Communicating with your team

With more teams operating remotely, either full-time or in a hybrid model, effective communication has become even more important for collaboration and success.

When team members are not together in a shared physical space, communication acts as the glue that holds everything together.

Without robust communication, remote teams can easily fall prey to miscommunication, lack of engagement, and suboptimal performance.

Table of Contents

Why communication matters more for remote teams

There are several reasons why communication takes on heightened importance for remote and hybrid teams:

  • Relationship building is harder. In-person interactions allow for informal conversations that nurture trust and bonding. These types of relationship-building moments are much less likely to occur spontaneously for remote teams. Extra effort must go into communicating regularly to prevent coworkers from feeling like strangers.
  • Context is often missing. Non-verbal cues and body language play a big role in traditional meetings. However, they are lacking in remote interactions. Team members need to overcommunicate to compensate for the missing context, ensuring discussions are clear and inclusive.
  • Isolation can creep in. Working alone at home each day with minimal in-person contact can easily lead to loneliness and reduced motivation. Frequent communication from leaders and peers helps remote employees maintain a sense of connection to others and purpose in their roles.
  • Multitasking is tempting. When on a video call, it is all too simple for remote workers to become distracted by household chores. Explicit communication, like repeating action items and due dates, keeps everyone focused on work priorities.
  • Assumptions abound: Without in-person observation, it’s hard to understand how others interpret communications. Explicitly stating recommendations prevents assumptions from taking root and causing conflict or confusion down the line.

With communication as the lifeline for distributed teams, management must double down on purposeful, targeted communication strategies and foster a culture where information sharing is prioritised by all.

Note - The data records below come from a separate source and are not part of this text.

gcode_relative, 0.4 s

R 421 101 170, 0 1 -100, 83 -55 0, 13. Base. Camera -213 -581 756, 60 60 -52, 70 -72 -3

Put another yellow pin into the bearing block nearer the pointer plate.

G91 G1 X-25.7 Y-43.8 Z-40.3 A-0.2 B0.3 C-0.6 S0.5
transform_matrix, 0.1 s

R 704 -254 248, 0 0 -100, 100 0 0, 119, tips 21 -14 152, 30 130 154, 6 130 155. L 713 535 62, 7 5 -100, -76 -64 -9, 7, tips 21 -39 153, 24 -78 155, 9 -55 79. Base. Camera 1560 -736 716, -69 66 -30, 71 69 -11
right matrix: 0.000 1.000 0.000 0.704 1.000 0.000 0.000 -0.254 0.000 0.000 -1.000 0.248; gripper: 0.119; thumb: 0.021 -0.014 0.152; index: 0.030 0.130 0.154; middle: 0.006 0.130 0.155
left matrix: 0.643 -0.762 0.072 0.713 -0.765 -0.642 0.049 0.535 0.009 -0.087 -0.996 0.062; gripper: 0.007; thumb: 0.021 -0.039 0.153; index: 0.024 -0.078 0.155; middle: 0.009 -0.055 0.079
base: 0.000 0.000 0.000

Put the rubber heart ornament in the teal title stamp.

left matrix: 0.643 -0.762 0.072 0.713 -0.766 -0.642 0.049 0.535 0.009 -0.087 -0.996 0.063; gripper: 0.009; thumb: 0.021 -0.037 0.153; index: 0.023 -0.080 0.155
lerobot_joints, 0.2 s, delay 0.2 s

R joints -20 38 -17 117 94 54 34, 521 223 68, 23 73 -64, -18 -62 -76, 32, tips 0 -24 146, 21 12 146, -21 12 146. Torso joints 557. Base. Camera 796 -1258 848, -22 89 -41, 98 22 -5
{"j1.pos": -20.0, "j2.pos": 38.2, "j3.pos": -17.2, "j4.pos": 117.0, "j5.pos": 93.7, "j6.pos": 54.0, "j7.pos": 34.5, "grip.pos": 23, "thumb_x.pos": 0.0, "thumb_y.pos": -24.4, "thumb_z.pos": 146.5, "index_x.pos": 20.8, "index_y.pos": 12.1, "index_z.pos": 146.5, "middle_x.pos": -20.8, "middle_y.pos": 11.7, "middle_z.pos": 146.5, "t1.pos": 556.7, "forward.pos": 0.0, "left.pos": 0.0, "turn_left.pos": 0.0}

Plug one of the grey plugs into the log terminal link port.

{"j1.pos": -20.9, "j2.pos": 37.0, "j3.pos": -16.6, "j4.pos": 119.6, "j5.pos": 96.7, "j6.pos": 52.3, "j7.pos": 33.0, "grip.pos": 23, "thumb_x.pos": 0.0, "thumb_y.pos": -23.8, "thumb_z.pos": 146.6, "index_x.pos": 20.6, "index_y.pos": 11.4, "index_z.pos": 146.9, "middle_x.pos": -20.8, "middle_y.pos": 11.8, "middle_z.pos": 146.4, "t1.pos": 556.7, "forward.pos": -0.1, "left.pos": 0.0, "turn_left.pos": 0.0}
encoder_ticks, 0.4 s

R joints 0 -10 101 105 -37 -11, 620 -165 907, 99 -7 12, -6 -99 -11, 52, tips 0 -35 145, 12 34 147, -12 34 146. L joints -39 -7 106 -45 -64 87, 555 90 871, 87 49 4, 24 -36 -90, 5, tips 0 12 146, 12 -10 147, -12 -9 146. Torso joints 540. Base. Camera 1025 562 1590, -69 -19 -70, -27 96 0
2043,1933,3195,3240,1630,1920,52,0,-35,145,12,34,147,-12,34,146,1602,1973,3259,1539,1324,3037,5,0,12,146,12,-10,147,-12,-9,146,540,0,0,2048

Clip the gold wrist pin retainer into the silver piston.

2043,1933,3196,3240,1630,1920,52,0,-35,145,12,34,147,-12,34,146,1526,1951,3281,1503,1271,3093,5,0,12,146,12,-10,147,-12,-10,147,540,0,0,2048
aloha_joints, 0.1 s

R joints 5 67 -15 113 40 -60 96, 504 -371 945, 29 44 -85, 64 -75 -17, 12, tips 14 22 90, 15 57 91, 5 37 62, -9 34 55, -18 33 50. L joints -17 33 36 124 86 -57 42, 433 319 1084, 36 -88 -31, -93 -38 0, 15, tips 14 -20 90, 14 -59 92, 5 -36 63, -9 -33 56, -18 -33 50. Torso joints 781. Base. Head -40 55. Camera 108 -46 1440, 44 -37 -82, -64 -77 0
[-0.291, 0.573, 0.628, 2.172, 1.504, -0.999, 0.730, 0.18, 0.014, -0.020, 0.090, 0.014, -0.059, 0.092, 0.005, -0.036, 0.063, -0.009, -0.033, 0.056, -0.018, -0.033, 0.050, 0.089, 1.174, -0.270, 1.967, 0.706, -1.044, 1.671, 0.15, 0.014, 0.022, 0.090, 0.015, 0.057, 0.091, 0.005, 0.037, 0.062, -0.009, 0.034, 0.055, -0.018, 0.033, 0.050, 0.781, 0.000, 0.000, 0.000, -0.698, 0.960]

Best practises for remote communication

Beyond the core tips covered earlier, the following are some best practises remote teams can adopt for the most effective communication:

  • Overcommunicate important information. Don’t assume one message will suffice; repetition is important when people can’t easily ask for follow-ups. Communicate changes, updates, and deadlines through multiple channels.
  • Leverage alignment tools. Tools like OKRs, roadmaps, and tracking dashboards give remote teams a collective view of important goals, priorities, metrics, and progress.
  • Get real-time chat. In addition to meetings, use collaborative messaging apps to answer questions in the moment and build ongoing discussion on projects.
  • Facilitate discussions. Pose thoughtful questions on video calls to draw out participation and steer conversations towards actionable outcomes versus mere status updates.
  • Record and share meeting content. Not everyone can attend every meeting. Sharing notes, tasks, and decisions helps ensure all team members stay in sync.
  • Showcase wins publicly. Recognise individual and team achievements in newsletters, wikis, or blogs. Remote employees need public praise to stay engaged.
  • Ask for feedback regularly. Frequent mini-surveys (e.g., weekly polls) surface challenges before they escalate and show you care about workers’ experiences.
  • Promote work-life balance. Leaders set the tone; don’t encourage constant availability. Remote work hours should match regular business hours as much as possible.

The right communication strategies optimised for remote work can transform an at-risk team into a high-performing powerhouse, even when members are miles apart each day. With diligence, thoughtful leadership can foster strong connections and collaboration across any distance.

FAQs

Q1. What tools would you recommend for remote communication?

Refer to previous recommendations for messaging, calling, and project management tools optimised for distributed teams.

Q2. How can managers monitor remote employee well-being?

Check-ins beyond work updates allow employees to share personal challenges. Additionally, pulse surveys every 4–6 weeks can anonymously surface issues early. Promoting work-life integration is also key.

Q3. What’s the best approach for onboarding new remote hires?

Thorough documentation, mentoring programmes, shadowing existing employees, and frequent check-ins help new hires adjust. Video calls help them get to know colleagues personally as well.

Q4. How can you cultivate creativity in a remote environment?

Brainstorming apps, discussion forums, virtual whiteboards, and allowing employees to lead informal video topics of interest can spark fresh perspectives.

Q5. How can geographically distributed teams build trust?

Trust forms through vulnerability and understanding different viewpoints. Open communication, using names and photos in interfaces, sharing non-work updates, and occasional team-building activities help reduce perceived distance.

Conclusion

In the era of widespread remote work, it has never been more crucial for managers and teams to prioritise communication. A variety of proven tools and strategies exist for fostering alignment, collaboration, engagement, and trust even when team members cannot see each other face-to-face each day.

For dispersed teams aiming to optimise performance and job satisfaction, effective communication should form the bedrock.